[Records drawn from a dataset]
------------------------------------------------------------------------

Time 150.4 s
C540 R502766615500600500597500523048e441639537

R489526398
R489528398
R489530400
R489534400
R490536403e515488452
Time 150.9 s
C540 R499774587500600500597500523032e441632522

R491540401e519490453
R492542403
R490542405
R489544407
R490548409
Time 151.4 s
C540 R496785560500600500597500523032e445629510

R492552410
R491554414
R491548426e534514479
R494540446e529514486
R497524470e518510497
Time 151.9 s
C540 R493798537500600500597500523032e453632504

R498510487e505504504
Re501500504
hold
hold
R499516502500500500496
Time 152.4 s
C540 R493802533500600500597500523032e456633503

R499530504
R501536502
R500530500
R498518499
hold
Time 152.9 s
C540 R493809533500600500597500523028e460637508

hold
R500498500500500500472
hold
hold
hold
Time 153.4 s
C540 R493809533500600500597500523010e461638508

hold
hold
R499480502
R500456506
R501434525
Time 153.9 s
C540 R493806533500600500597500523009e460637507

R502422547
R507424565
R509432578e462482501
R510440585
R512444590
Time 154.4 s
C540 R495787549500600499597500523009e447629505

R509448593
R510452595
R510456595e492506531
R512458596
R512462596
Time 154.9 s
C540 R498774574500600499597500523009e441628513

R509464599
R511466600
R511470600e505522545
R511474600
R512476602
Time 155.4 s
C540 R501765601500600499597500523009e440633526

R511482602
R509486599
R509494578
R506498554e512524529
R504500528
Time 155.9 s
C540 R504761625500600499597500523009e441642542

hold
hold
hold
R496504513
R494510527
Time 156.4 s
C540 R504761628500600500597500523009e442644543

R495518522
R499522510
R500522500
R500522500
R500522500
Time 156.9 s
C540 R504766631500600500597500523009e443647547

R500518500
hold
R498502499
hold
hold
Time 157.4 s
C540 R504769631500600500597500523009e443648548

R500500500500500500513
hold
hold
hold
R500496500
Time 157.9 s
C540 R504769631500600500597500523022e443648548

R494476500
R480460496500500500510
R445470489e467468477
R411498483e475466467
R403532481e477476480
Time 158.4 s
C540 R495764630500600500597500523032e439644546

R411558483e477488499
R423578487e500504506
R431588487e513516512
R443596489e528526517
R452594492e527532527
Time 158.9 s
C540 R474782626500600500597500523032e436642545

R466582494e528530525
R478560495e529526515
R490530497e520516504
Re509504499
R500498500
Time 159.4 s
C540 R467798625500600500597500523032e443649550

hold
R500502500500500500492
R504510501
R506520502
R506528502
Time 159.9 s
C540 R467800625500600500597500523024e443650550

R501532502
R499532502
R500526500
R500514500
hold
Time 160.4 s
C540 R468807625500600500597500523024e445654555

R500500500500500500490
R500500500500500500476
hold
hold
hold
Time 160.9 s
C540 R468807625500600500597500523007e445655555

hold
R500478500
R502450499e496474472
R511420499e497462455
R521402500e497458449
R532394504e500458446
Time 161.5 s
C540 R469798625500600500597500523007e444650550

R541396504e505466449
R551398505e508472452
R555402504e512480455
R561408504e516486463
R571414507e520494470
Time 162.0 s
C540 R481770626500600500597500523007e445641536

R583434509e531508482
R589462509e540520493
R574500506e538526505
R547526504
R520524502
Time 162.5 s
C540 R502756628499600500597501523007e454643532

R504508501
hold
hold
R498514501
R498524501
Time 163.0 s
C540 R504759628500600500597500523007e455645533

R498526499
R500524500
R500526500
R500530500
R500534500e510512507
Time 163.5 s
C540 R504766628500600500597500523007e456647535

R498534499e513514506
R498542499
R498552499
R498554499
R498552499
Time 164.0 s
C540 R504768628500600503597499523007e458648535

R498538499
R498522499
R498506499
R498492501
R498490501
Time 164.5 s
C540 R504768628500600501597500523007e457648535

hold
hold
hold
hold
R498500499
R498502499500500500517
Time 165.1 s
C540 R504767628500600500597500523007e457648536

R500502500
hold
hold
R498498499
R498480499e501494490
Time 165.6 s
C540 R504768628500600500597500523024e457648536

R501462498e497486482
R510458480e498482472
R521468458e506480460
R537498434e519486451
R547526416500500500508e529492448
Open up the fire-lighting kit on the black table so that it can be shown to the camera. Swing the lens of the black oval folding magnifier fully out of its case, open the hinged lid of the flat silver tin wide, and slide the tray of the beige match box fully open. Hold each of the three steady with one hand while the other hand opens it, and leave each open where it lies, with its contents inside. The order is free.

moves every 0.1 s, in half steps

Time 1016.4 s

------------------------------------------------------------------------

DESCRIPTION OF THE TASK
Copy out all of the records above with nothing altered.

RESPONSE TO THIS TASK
Time 150.4 s
C540 R502766615500600500597500523048e441639537

R489526398
R489528398
R489530400
R489534400
R490536403e515488452
Time 150.9 s
C540 R499774587500600500597500523032e441632522

R491540401e519490453
R492542403
R490542405
R489544407
R490548409
Time 151.4 s
C540 R496785560500600500597500523032e445629510

R492552410
R491554414
R491548426e534514479
R494540446e529514486
R497524470e518510497
Time 151.9 s
C540 R493798537500600500597500523032e453632504

R498510487e505504504
Re501500504
hold
hold
R499516502500500500496
Time 152.4 s
C540 R493802533500600500597500523032e456633503

R499530504
R501536502
R500530500
R498518499
hold
Time 152.9 s
C540 R493809533500600500597500523028e460637508

hold
R500498500500500500472
hold
hold
hold
Time 153.4 s
C540 R493809533500600500597500523010e461638508

hold
hold
R499480502
R500456506
R501434525
Time 153.9 s
C540 R493806533500600500597500523009e460637507

R502422547
R507424565
R509432578e462482501
R510440585
R512444590
Time 154.4 s
C540 R495787549500600499597500523009e447629505

R509448593
R510452595
R510456595e492506531
R512458596
R512462596
Time 154.9 s
C540 R498774574500600499597500523009e441628513

R509464599
R511466600
R511470600e505522545
R511474600
R512476602
Time 155.4 s
C540 R501765601500600499597500523009e440633526

R511482602
R509486599
R509494578
R506498554e512524529
R504500528
Time 155.9 s
C540 R504761625500600499597500523009e441642542

hold
hold
hold
R496504513
R494510527
Time 156.4 s
C540 R504761628500600500597500523009e442644543

R495518522
R499522510
R500522500
R500522500
R500522500
Time 156.9 s
C540 R504766631500600500597500523009e443647547

R500518500
hold
R498502499
hold
hold
Time 157.4 s
C540 R504769631500600500597500523009e443648548

R500500500500500500513
hold
hold
hold
R500496500
Time 157.9 s
C540 R504769631500600500597500523022e443648548

R494476500
R480460496500500500510
R445470489e467468477
R411498483e475466467
R403532481e477476480
Time 158.4 s
C540 R495764630500600500597500523032e439644546

R411558483e477488499
R423578487e500504506
R431588487e513516512
R443596489e528526517
R452594492e527532527
Time 158.9 s
C540 R474782626500600500597500523032e436642545

R466582494e528530525
R478560495e529526515
R490530497e520516504
Re509504499
R500498500
Time 159.4 s
C540 R467798625500600500597500523032e443649550

hold
R500502500500500500492
R504510501
R506520502
R506528502
Time 159.9 s
C540 R467800625500600500597500523024e443650550

R501532502
R499532502
R500526500
R500514500
hold
Time 160.4 s
C540 R468807625500600500597500523024e445654555

R500500500500500500490
R500500500500500500476
hold
hold
hold
Time 160.9 s
C540 R468807625500600500597500523007e445655555

hold
R500478500
R502450499e496474472
R511420499e497462455
R521402500e497458449
R532394504e500458446
Time 161.5 s
C540 R469798625500600500597500523007e444650550

R541396504e505466449
R551398505e508472452
R555402504e512480455
R561408504e516486463
R571414507e520494470
Time 162.0 s
C540 R481770626500600500597500523007e445641536

R583434509e531508482
R589462509e540520493
R574500506e538526505
R547526504
R520524502
Time 162.5 s
C540 R502756628499600500597501523007e454643532

R504508501
hold
hold
R498514501
R498524501
Time 163.0 s
C540 R504759628500600500597500523007e455645533

R498526499
R500524500
R500526500
R500530500
R500534500e510512507
Time 163.5 s
C540 R504766628500600500597500523007e456647535

R498534499e513514506
R498542499
R498552499
R498554499
R498552499
Time 164.0 s
C540 R504768628500600503597499523007e458648535

R498538499
R498522499
R498506499
R498492501
R498490501
Time 164.5 s
C540 R504768628500600501597500523007e457648535

hold
hold
hold
hold
R498500499
R498502499500500500517
Time 165.1 s
C540 R504767628500600500597500523007e457648536

R500502500
hold
hold
R498498499
R498480499e501494490
Time 165.6 s
C540 R504768628500600500597500523024e457648536

R501462498e497486482
R510458480e498482472
R521468458e506480460
R537498434e519486451
R547526416500500500508e529492448
Open up the fire-lighting kit on the black table so that it can be shown to the camera. Swing the lens of the black oval folding magnifier fully out of its case, open the hinged lid of the flat silver tin wide, and slide the tray of the beige match box fully open. Hold each of the three steady with one hand while the other hand opens it, and leave each open where it lies, with its contents inside. The order is free.

moves every 0.1 s, in half steps

Time 1016.4 s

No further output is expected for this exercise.